7S globulin-like vicilin protein sequences from B. rapa R-o-18 seed proteome were aligned with sequences from Arabidopsis thaliana, Cannabis sativa, cashew (Anacardium occidental), narrow-leaved blue lupine (Lupinus angustifolius), white lupine (Lupinus albus), sesame (Sesamum indicum), pistachio (Pistacia vera), European hazel (Corylus avellana) and peanut (Arachis hypogaea) available in public domain databases. Ep = epitopes. The orange boxes delineate known Ara h 1 epitopes [50], dark blue boxes outline known Ana o 1 epitopes [52], grey boxes delineate known olive vicilin T-cell epitopes abbreviated as OVTE and yellow boxes bound the known olive vicilin B-cell epitopes abbreviated as OVBE [51]. All the epitopes are listed in Table 1 and the corresponding sequences identified in the vicilin-like proteins in B. rapa. pid = percent sequence identity. Blue boxes show the location of the conserved proline and glycine residues.
Fig 7.
Three-dimensional structure of the vicilin like seed storage proteins identified in Brassica rapa.
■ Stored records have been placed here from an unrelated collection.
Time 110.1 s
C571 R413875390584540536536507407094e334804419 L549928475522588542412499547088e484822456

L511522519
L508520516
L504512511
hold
Structural modelling was carried out using the SWISS-MODEL program and was based on the available crystal structures of vicilin (S6 Table in S1 File). The green shading indicates the location of β-sheets in the N-terminal region and the blue shading indicates α-helices at the C-terminus.
Fig 8.
Phylogenetic tree of vicilin-like proteins.
The phylogenetic tree was constructed using the maximum likelihood method in NGPhylogeny.fr web resource (https://ngphylogeny.fr/workflows/oneclick/, 30/05/2020). The tree was constructed using the five 7S globulin-like vicilin protein sequences identified in Brassica rapa R-o-18, as well as 7S globulin like vicilin protein sequences reported in different plant species including Arabidopsis thaliana (At3g22640), Cannabis sativa (Cannabis_vicilin), cashew (Anacardium occidental) (ANA_O-1 and ANA_O_2), narrow-leaved blue lupine (Lupinus angustifolius) (CONB1_LUP), white lupine (Lupinus albus) (CONB2_LUP), sesame (Sesamum indicum) (SESIN), Korean pine (Pinus koraiensis) (Pin_k_2_0101), pistachio (Pistacia vera) (PISVE), European hazel (Corylus avellana) (CORAV) and peanut (Arachis hypogaea) (ARAHY_Ara_h_1), all available in public domain databases. The full-length sequences of identified vicilins are presented in S5 Table in S1 File, while the other sequences are presented in S1 Table in S1 File. The scale above the tree represents the in-built distance matrix employed in NGPhylogeny.fr web resource and indicates the distance based on the sequence similarity of their features.
Table 1.
Epitope mapping of Brassica rapa vicilin sequences with the twenty-three reported epitopes of the well-studied peanut vicilin allergen Ara h 1.
Fig 9.
Phylogenetic analysis of identified Brassica rapa oleosin and oil body associated proteins.
The linear phylogram was built using PRESTO-Phylogenetic tReE viSualisaTiOn server (https://ngphylogeny.fr/data/displaytree//, 29/09/2020) and shows the relationship to the Arabidopsis oleosin genes (S7 Table in S1 File). The branch length scale at the top of the figure indicates the distance between the sequences based on the sequence similarity of their features. The identified oleosin proteins Bra019493, Bra000167, A0A078GHK4, M4E9X1, A0A397KW15, A0A397ZZI8, M4DBK6, M4EI43, Bra035756, Bra032113 and oil-body associated proteins Bra036039 and Bra036039 are designated as OLE01, OLE02, OLE03, OLE04, OLE05, OLE06, OLE07, OLE08, OLE09, OLE10, OBAP 01 and OBAP 02 respectively.